Мэнкуп встал первым. На фоне все еще продолжавших сидеть посетителей он
казался необыкновенно высоким и моложавым.
- Ну как, коллега? - обратился он к знакомому журналисту.
- Не знай я, что вас зовут Мэнкуп, а не Арно Хэлл, я бы подумал, что
автором пьесы являетесь вы, - огрызнулся тот.
- Судите по авторскому почерку? - Мэнкуп миролюбиво улыбнулся.
- По желчи.
- Жестокость всегда бессмысленна, - вмешался в разговор другой
журналист. - Я отнюдь не оправдываю нацистского террора. Но напоминать о нем
в такой натуралистической форме не менее омерзительно и жестоко. Есть только
один путь освободиться от скверны - поскорее забыть ее.
- Вы правы, коллега. - Мэнкуп саркастически усмехнулся. - В том смысле,
что придерживаетесь общепринятого мнения.
- Отвратительная пьеса! - вспылил первый журналист. - Ваша ирония не
докажет мне обратного. Если мы не перестанем оглядываться на наше прошлое,
мы не сумеем ступить и шагу вперед. Автор не только садист, но и безнадежный
глупец.
- Вы говорите - надо забыть? - Мэнкуп продолжал спор в коридоре. Часть
зрителей толпилась у гардероба, остальные, сбившись в группы, шумно
дискутировали. - Это мудрость страуса. Автор, по-видимому, придерживается
другой точки зрения - наша обязанность вырыть все ужасы из могилы и
поставить в качестве "мементо мори" рядом со столом, за которым Западная
Германия заключает выгодные сделки с торговыми партнерами и со своей
совестью.
Не дожидаясь дальнейших возражений, Мэнкуп повернулся к своим
спутникам. Баллин, Магда и скульптор обсуждали пьесу, которая им в общем
нравилась. Одна лишь Ловиза молчала, не реагируя на шутки Дейли. Мун стоял
прямо под табличкой, изысканно вежливо призывавшей воздерживаться от
курения, и сердито пыхтел сигарой. После нескольких слабых попыток Мэнкуп
полностью предоставил роль переводчика Дейли. Тот, увлекшись пьесой, тоже
забыл о своих обязанностях. Так что, в сущности, представление для Муна
превратилось в пантомиму немых, лишь время от времени обретавших дар речи.

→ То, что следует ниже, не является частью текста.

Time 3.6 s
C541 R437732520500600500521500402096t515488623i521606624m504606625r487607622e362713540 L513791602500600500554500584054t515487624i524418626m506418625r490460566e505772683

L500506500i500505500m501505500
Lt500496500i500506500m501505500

- Великое бегство! - Баллин пренебрежительно кивком указал на
устремившийся к дверям людской поток. На улице послышался шум заводимых
моторов. Непрерывно сигналя, автомобили разъезжались.
- Будучи автором, я бы счел это симптомом успеха. - Мэнкуп поежился. Из
открытых дверей несло сквозняком. Портьеры шевелил холодный воздух,
настоянный на угаре выхлопных газов и вялом аромате отцветших лип. - От чего
бежит добропорядочная сволочь? От правды! Они не возражали бы против
набальзамированной ароматными травами мумии. Но им преподносят тошнотворного
мертвеца, который к тому же вот-вот воскреснет.
- Все же я рад, что не ты автор, Магнус. - Баллин показал на группу
ожесточенно жестикулирующих людей, столпившихся вокруг Хэлгена. Упитанное,
тяжелое тело ведущего театрального критика содрогалось от возмущения. -
Толстый Хэлген и его соратники и не думают дезертировать. Вот увидишь, они
даже вызовут автора.
- Чтобы набить морду? - Мэнкуп кивнул. - Слава богу, только в
переносном смысле.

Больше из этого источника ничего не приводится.